- Country: Uganda
- Location: Kabarole District
- Coordinates: 00°28′43″N 30°16′23″E﻿ / ﻿0.47861°N 30.27306°E
- Status: Operational
- Opening date: 16 October 2018

Dam and spillways
- Impounds: River Mahoma

Reservoir
- Normal elevation: 1,346 metres (4,416 ft)

Power Station
- Turbines: 2 x 1.5MW
- Installed capacity: 3.0 MW (4,000 hp)

= Mahoma Hydroelectric Power Station =

Mahoma Hydroelectric Power Station is a 3.0 MW mini-hydroelectric power plant in Uganda.

==Location==
The power station is located across the Mahoma River (also Dura River), in Kabarole District, Western Uganda. This location is approximately 36 km, south of the city of Fort Portal, where the district headquarters are located.

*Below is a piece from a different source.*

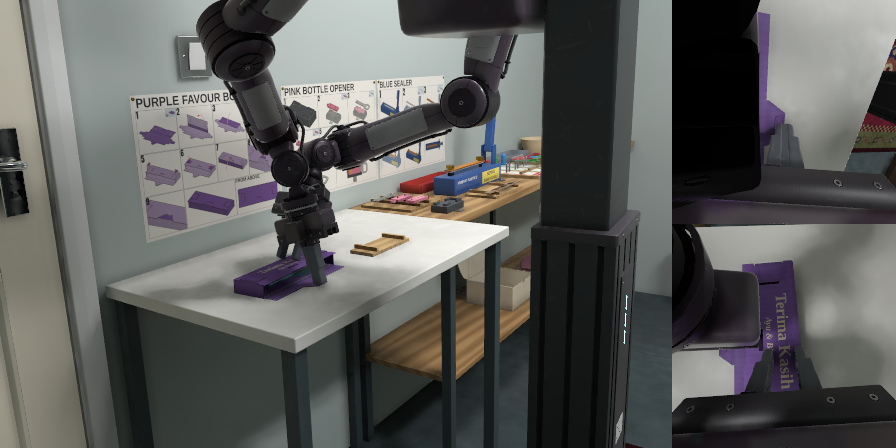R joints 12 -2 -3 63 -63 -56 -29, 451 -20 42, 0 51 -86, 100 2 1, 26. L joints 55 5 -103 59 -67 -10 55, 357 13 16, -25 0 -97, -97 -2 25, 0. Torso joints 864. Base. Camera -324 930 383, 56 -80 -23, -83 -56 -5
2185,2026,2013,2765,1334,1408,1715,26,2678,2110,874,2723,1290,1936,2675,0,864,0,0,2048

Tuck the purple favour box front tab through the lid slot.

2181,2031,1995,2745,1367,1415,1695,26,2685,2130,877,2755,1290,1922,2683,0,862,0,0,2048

The power station has a catchment area that measures 275 km2, with an average elevation of 1346 m, above mean sea level.

==Overview==
This power station was developed by two Sri Lankan companies, the MG Group of Companies and Renewgen Limited. The Mahoma mini-hydro project is a run-of-the-river hydroelectricity project with planned annual output of 3,000kW of energy

The power generated is sold to the Uganda Electricity Transmission Company Limited (“UETCL”), and distributed into the national electricity grid, with priority being given to local residents, by design and by agreement with the Electricity Regulatory Authority, via a 20 year power purchase agreement.

==Ownership and funding==
The power station is owned and operated by the two Sri Lankan energy companies that developed the power station, over a twenty-months period, from January 2017 until October 2018. The cost of construction is reported at US$8 million (USh29.6 billion). The main contractor on this project was KSJ Construction of Sri Lanka.

The same investors also own the 7.6 megawatts Kyambura Hydroelectric Power Station, developed across the Kyambura River in Rubirizi District.